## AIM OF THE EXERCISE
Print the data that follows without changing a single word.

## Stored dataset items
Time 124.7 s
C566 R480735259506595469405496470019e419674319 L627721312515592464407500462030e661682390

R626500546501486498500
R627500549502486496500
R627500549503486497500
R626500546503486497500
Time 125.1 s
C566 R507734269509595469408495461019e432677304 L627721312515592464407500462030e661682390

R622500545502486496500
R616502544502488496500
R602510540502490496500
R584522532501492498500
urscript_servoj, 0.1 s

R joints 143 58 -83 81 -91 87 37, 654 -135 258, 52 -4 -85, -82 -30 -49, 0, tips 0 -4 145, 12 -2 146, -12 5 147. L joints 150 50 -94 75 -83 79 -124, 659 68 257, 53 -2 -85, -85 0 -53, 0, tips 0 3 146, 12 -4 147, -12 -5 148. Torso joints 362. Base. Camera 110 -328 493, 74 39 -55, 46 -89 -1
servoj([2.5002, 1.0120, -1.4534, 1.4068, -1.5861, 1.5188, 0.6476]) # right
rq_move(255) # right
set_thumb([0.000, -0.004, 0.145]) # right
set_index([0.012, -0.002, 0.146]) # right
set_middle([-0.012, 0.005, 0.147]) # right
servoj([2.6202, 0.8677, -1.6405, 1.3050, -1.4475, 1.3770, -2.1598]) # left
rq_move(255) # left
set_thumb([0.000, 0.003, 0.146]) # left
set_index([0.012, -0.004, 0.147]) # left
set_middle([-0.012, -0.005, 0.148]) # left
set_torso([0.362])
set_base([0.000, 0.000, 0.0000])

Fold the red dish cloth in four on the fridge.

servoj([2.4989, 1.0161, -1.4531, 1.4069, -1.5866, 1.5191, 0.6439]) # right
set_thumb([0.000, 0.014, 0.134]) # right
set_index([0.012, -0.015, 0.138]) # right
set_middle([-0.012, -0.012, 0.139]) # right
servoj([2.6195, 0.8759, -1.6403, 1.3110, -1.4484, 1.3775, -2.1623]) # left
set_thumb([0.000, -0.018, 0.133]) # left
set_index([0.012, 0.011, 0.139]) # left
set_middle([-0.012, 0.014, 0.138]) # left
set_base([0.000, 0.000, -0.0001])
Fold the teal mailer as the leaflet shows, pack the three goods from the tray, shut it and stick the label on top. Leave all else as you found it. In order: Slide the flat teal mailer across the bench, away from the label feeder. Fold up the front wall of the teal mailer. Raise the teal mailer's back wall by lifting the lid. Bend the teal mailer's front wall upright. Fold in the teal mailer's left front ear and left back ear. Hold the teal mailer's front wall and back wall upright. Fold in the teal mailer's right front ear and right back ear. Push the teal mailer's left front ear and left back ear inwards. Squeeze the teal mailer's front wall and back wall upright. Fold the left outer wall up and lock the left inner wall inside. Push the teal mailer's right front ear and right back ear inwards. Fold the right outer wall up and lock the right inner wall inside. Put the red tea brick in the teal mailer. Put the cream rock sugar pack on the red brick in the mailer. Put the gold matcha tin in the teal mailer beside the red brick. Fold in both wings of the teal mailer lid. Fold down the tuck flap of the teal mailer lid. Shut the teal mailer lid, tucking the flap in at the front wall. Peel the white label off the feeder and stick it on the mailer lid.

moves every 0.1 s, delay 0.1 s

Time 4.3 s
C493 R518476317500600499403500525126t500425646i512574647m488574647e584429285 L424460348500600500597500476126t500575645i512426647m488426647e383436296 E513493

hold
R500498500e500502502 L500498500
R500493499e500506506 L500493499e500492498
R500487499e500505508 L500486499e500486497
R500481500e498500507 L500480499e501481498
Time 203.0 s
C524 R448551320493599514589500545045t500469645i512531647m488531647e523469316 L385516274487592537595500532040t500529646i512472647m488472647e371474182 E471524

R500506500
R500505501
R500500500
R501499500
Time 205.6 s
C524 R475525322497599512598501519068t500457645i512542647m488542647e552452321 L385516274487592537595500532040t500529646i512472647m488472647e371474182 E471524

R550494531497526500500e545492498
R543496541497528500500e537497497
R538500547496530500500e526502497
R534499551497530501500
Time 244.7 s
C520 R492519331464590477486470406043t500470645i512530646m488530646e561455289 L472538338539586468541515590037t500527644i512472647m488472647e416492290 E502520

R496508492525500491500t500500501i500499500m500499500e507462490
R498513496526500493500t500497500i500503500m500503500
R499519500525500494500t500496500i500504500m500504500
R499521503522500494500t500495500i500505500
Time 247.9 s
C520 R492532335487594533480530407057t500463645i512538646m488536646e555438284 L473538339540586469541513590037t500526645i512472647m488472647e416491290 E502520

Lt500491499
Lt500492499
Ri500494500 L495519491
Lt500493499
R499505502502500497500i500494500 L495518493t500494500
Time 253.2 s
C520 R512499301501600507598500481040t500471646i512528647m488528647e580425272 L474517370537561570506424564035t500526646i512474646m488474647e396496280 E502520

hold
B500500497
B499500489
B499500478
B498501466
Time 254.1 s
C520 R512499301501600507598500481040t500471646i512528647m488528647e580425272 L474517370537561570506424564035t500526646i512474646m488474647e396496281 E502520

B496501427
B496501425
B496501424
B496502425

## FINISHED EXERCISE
Time 124.7 s
C566 R480735259506595469405496470019e419674319 L627721312515592464407500462030e661682390

R626500546501486498500
R627500549502486496500
R627500549503486497500
R626500546503486497500
Time 125.1 s
C566 R507734269509595469408495461019e432677304 L627721312515592464407500462030e661682390

R622500545502486496500
R616502544502488496500
R602510540502490496500
R584522532501492498500
urscript_servoj, 0.1 s

R joints 143 58 -83 81 -91 87 37, 654 -135 258, 52 -4 -85, -82 -30 -49, 0, tips 0 -4 145, 12 -2 146, -12 5 147. L joints 150 50 -94 75 -83 79 -124, 659 68 257, 53 -2 -85, -85 0 -53, 0, tips 0 3 146, 12 -4 147, -12 -5 148. Torso joints 362. Base. Camera 110 -328 493, 74 39 -55, 46 -89 -1
servoj([2.5002, 1.0120, -1.4534, 1.4068, -1.5861, 1.5188, 0.6476]) # right
rq_move(255) # right
set_thumb([0.000, -0.004, 0.145]) # right
set_index([0.012, -0.002, 0.146]) # right
set_middle([-0.012, 0.005, 0.147]) # right
servoj([2.6202, 0.8677, -1.6405, 1.3050, -1.4475, 1.3770, -2.1598]) # left
rq_move(255) # left
set_thumb([0.000, 0.003, 0.146]) # left
set_index([0.012, -0.004, 0.147]) # left
set_middle([-0.012, -0.005, 0.148]) # left
set_torso([0.362])
set_base([0.000, 0.000, 0.0000])

Fold the red dish cloth in four on the fridge.

servoj([2.4989, 1.0161, -1.4531, 1.4069, -1.5866, 1.5191, 0.6439]) # right
set_thumb([0.000, 0.014, 0.134]) # right
set_index([0.012, -0.015, 0.138]) # right
set_middle([-0.012, -0.012, 0.139]) # right
servoj([2.6195, 0.8759, -1.6403, 1.3110, -1.4484, 1.3775, -2.1623]) # left
set_thumb([0.000, -0.018, 0.133]) # left
set_index([0.012, 0.011, 0.139]) # left
set_middle([-0.012, 0.014, 0.138]) # left
set_base([0.000, 0.000, -0.0001])
Fold the teal mailer as the leaflet shows, pack the three goods from the tray, shut it and stick the label on top. Leave all else as you found it. In order: Slide the flat teal mailer across the bench, away from the label feeder. Fold up the front wall of the teal mailer. Raise the teal mailer's back wall by lifting the lid. Bend the teal mailer's front wall upright. Fold in the teal mailer's left front ear and left back ear. Hold the teal mailer's front wall and back wall upright. Fold in the teal mailer's right front ear and right back ear. Push the teal mailer's left front ear and left back ear inwards. Squeeze the teal mailer's front wall and back wall upright. Fold the left outer wall up and lock the left inner wall inside. Push the teal mailer's right front ear and right back ear inwards. Fold the right outer wall up and lock the right inner wall inside. Put the red tea brick in the teal mailer. Put the cream rock sugar pack on the red brick in the mailer. Put the gold matcha tin in the teal mailer beside the red brick. Fold in both wings of the teal mailer lid. Fold down the tuck flap of the teal mailer lid. Shut the teal mailer lid, tucking the flap in at the front wall. Peel the white label off the feeder and stick it on the mailer lid.

moves every 0.1 s, delay 0.1 s

Time 4.3 s
C493 R518476317500600499403500525126t500425646i512574647m488574647e584429285 L424460348500600500597500476126t500575645i512426647m488426647e383436296 E513493

hold
R500498500e500502502 L500498500
R500493499e500506506 L500493499e500492498
R500487499e500505508 L500486499e500486497
R500481500e498500507 L500480499e501481498
Time 203.0 s
C524 R448551320493599514589500545045t500469645i512531647m488531647e523469316 L385516274487592537595500532040t500529646i512472647m488472647e371474182 E471524

R500506500
R500505501
R500500500
R501499500
Time 205.6 s
C524 R475525322497599512598501519068t500457645i512542647m488542647e552452321 L385516274487592537595500532040t500529646i512472647m488472647e371474182 E471524

R550494531497526500500e545492498
R543496541497528500500e537497497
R538500547496530500500e526502497
R534499551497530501500
Time 244.7 s
C520 R492519331464590477486470406043t500470645i512530646m488530646e561455289 L472538338539586468541515590037t500527644i512472647m488472647e416492290 E502520

R496508492525500491500t500500501i500499500m500499500e507462490
R498513496526500493500t500497500i500503500m500503500
R499519500525500494500t500496500i500504500m500504500
R499521503522500494500t500495500i500505500
Time 247.9 s
C520 R492532335487594533480530407057t500463645i512538646m488536646e555438284 L473538339540586469541513590037t500526645i512472647m488472647e416491290 E502520

Lt500491499
Lt500492499
Ri500494500 L495519491
Lt500493499
R499505502502500497500i500494500 L495518493t500494500
Time 253.2 s
C520 R512499301501600507598500481040t500471646i512528647m488528647e580425272 L474517370537561570506424564035t500526646i512474646m488474647e396496280 E502520

hold
B500500497
B499500489
B499500478
B498501466
Time 254.1 s
C520 R512499301501600507598500481040t500471646i512528647m488528647e580425272 L474517370537561570506424564035t500526646i512474646m488474647e396496281 E502520

B496501427
B496501425
B496501424
B496502425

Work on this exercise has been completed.